Batch similar requests. Instead of classifying one text per API call, group 5-10 items in a single prompt:

 1
 2
 3
 4
 5
 6
 7
 8
 9
10
11
12
13
14
15
from pydantic import BaseModel
from typing import Literal

class BatchResult(BaseModel):
    classifications: list[dict[str, str]]

texts = [
    "Love the new update!",
    "This is broken",
    "When do you ship to Canada?",
]

prompt = "Classify each text as positive, negative, or neutral:\n"
for i, t in enumerate(texts):
    prompt += f"{i+1}. {t}\n"

This reduces overhead tokens (system prompt, examples) from N calls down to 1. For a 10-item batch, you cut costs by roughly 60%.

Use the Batch API for offline work. Upload a JSONL file of requests and get results within 24 hours at 50% off. Perfect for daily classification jobs or backfills.

Common Errors and Fixes

openai.BadRequestError: Invalid schema

1
2
3
openai.BadRequestError: Invalid schema for response_format
'Classification': In context=(), 'additionalProperties' is required to be
supplied and to be false

This happens when your Pydantic model has nested objects without additionalProperties: false. The OpenAI SDK handles this automatically for top-level models, but nested models can trigger it. Fix by simplifying your schema or using model_config = ConfigDict(json_schema_extra={"additionalProperties": False}) on nested models.
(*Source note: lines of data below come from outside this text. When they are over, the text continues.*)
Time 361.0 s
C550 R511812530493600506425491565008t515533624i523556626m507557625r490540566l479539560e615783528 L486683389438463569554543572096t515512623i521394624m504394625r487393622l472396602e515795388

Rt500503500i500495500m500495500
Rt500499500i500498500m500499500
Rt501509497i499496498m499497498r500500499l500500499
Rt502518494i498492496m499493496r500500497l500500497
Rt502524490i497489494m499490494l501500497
openai.RateLimitError: Rate limit reached

1
2
openai.RateLimitError: Error code: 429 - Rate limit reached for
gpt-4o-mini in organization org-xxx on tokens per min (TPM)
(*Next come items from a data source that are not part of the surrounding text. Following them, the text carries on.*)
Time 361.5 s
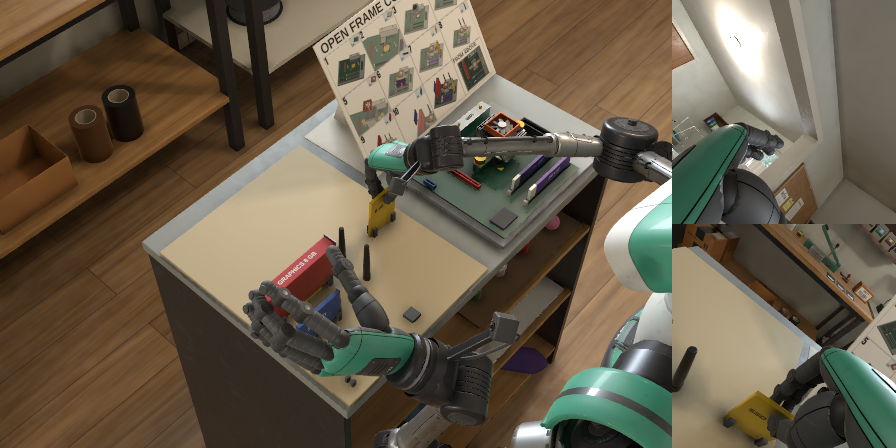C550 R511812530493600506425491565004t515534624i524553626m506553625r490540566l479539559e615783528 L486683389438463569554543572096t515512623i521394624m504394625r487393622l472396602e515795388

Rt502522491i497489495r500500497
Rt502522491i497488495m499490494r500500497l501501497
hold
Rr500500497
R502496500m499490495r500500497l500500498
You are sending too many tokens per minute. Reduce concurrency in your async code, add exponential backoff, or request a rate limit increase from OpenAI:

 1
 2
 3
 4
 5
 6
 7
 8
 9
10
11
import asyncio
from tenacity import retry, wait_exponential, stop_after_attempt

@retry(wait=wait_exponential(min=1, max=60), stop=stop_after_attempt(5))
async def classify_with_retry(text: str):
    response = await client.responses.parse(
        model="gpt-4o-mini",
        input=[{"role": "user", "content": f"Classify: {text}"}],
        text_format=Classification,
    )
    return response.output_parsed

pydantic_core._pydantic_core.ValidationError: label

1
2
3
4
pydantic_core._pydantic_core.ValidationError: 1 validation error for Classification
label
  Input should be 'billing', 'technical', 'account' or 'general'
  [type=literal_error, input_value='Billing', input_type=str]

The model returned “Billing” instead of “billing”. Structured outputs should prevent this, but it happens occasionally with older model versions. Fix by normalizing in a validator:

1
2
3
4
5
6
7
8
9
from pydantic import field_validator

class Classification(BaseModel):
    label: Literal["billing", "technical", "account", "general"]

    @field_validator("label", mode="before")
    @classmethod
    def normalize_label(cls, v: str) -> str:
        return v.lower().strip()

Empty or None output from output_parsed

1
response.output_parsed  # None

This means the response was either truncated (hit the output token limit) or the model refused. Check the response status:

1
2
3
4
5
6
if response.output_parsed is None:
    output_msg = response.output[0]
    if output_msg.status == "incomplete":
        print("Response truncated -- increase max_output_tokens")
    else:
        print("Model refused to classify this input")

For classification tasks, truncation almost never happens (responses are tiny). If you hit this, the input likely triggered content filtering.